Back Bay is not typically considered a bastion of authentic Greek cuisine but Michael Schlow has long been tricky that way. After closing his longtime Italian treasure Via Matta, Schlow debuted Doretta in the same space, calling it a celebration of his wife’s Mediterranean roots. Doretta’s small plates menu may be simple, but it’s simply delicious: fried calamari with roasted red pepper sauce, crispy Greek cheese, lamb meatballs and spicy homemade sausage. Those wanting to go big before going home should spring for the monstrous spit roasted lamb shoulder, best preluded with oysters and yellowtail from the raw bar.

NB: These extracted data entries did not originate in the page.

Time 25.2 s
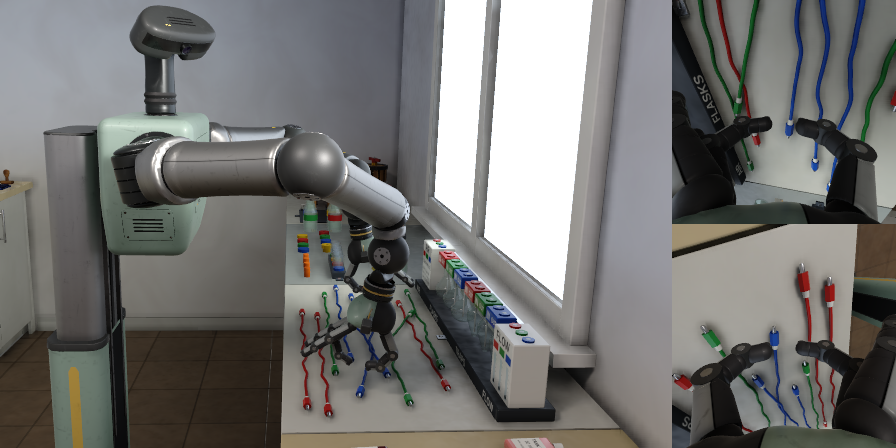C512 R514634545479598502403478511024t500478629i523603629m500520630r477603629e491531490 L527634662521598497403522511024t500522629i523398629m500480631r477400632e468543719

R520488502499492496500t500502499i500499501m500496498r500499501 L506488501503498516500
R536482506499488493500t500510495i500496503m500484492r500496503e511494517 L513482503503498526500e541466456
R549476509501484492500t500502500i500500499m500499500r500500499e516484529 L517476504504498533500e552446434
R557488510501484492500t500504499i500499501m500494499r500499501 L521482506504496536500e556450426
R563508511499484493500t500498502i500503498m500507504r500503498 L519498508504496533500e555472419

It’s Anna Sortun for the hat trick, with a major assist from her longtime pastry chef Maura Kilpatrick. The duo’s casual bakery is the perfect complement to Sortun’s two sit-down dinner spots, offering a mix of Turkish, Greek and Lebanese fare, both savory and sweet. Don’t even bother making a case for restraint; you’re much better served ordering a spread of the lamb shawarma and the almond-rose cake, with a little whipped feta on the side. And be sure to return on a weekend for one of the donut specials, tahini-brown butter being the headline grabber.
It’s New England meets Mediterranean via one of the city’s great chefs. Jody Adams (Trade, the late Rialto) has debuted a seafood-centric menu that favors simple preparation so as to let her ingredients sing. Hamachi tartare gives way to steamed clams and grilled sardines; entrées include striped bass a la plancha and whole roasted lobster. Meat eaters will be assuaged by the 16-ounce rib-eye and confit duck leg, as well as the lamb burger at lunch (admittedly hard to choose when it’s competing with a lobster roll). On nights when a full sit-down meal seems too much, slip into the bar for some fried oysters and a Greek negroni.

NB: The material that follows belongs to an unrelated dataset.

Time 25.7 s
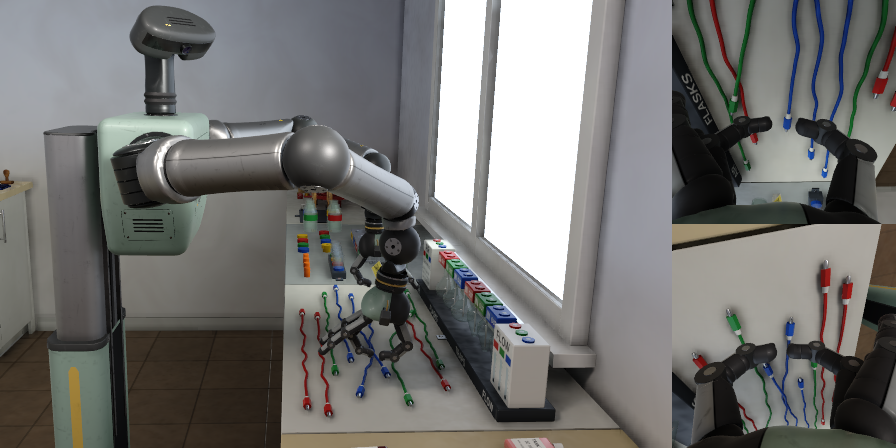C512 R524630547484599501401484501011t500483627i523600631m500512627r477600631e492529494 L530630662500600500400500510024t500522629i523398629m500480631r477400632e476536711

Everyone in Boston has a favorite falafel place, but South End Pita’s fan base is unusually loyal. There are few surprises here, only delicious stalwarts: veggie and shawarma-centric roll-ups and plates, spinach pie and an addictive hummus salad (as the menu announces, South End Pita takes its hummus seriously). The burgers are the only unforeseen menu items here, offered up (deliciously, as it turns out) with topping choices like tahini and babaganoush.
It’s the little details that makes Effie’s so addictive: The pita bread is thick and freshly griddled; the Greek salad comes with plenty of feta and grilled chicken; the gyros are overflowing with piping hot meat and French fries; and the tzatziki is thick and freshly prepared. Prices skew lower than most Greek takeout places, which leaves you with just enough change to splurge on the divine baklava.
Greek street food made with regional ingredients? It’s the best of both worlds. Gyros are the headliners at this fast-casual spot, especially classics like loukaniko (pork and leek sausage with mustard sauce) and bifteki (ground beef with spicy whipped feta). You can also choose your protein and mix and match with toppings like tzatziki, charred eggplant and yogurt sauce. Then there are the loukoumades: homemade Greek honey donuts that are basically a far superior take on the Dunkin’ Donuts munchkin.